This is exceedingly strange, so it’s good weekend material. We found an article about a book that doesn’t belong in our collection of Self-Published Geniuses, because it appears to have a genuine publisher. The book is Beyond Biocentrism: Rethinking Time, Space, Consciousness, and the Illusion of Death (Amazon listing), by Robert Lanza (Wikipedia write-up).

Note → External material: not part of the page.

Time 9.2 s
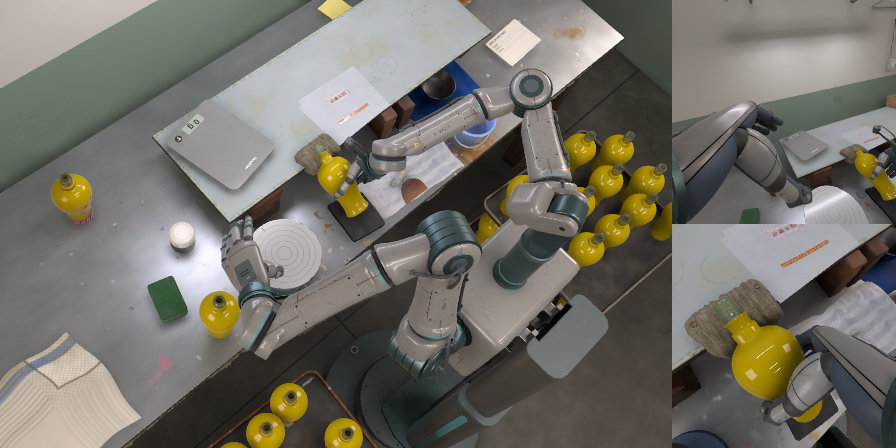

Before discussing the book, we need to know that Lanza wrote an earlier book that Wikipedia describes in Biocentric universe. They say, with our bold font:
[Biocentrism] is a concept proposed in 2007 by American doctor of medicine Robert Lanza, a scientist in the fields of regenerative medicine and biology, which sees biology as the central driving science in the universe, and an understanding of the other sciences as reliant on a deeper understanding of biology. Biocentrism states that life and biology are central to being, reality, and the cosmos — consciousness creates the universe rather than the other way around. It asserts that current theories of the physical world do not work, and can never be made to work, until they fully account for life and consciousness. While physics is considered fundamental to the study of the universe, and chemistry fundamental to the study of life, biocentrism claims that scientists will need to place biology before the other sciences to produce a theory of everything.
Wikipedia also discusses criticism of the idea, such as:
[S]ome physicists have commented that biocentrism currently does not make testable predictions. Arizona State University physicist Lawrence Krauss stated, “It may represent interesting philosophy, but it doesn’t look, at first glance, as if it will change anything about science.” Daniel Dennett said that he did not believe that the idea meets the criteria of a theory in philosophy. In USA Today Online, theoretical physicist and science writer David Lindley asserted that Lanza’s concept was a “vague, inarticulate metaphor” and stated that “I certainly don’t see how thinking his way would lead you into any new sort of scientific or philosophical insight. That’s all very nice, I would say to Lanza, but now what? I [also] take issue with his views about physics.” … New Age guru Deepak Chopra stated that “Lanza’s insights into the nature of consciousness [are] original and exciting” and that “his theory of biocentrism is consistent with the most ancient wisdom traditions of the world which says that consciousness conceives, governs, and becomes a physical world. It is the ground of our Being in which both subjective and objective reality come into existence.”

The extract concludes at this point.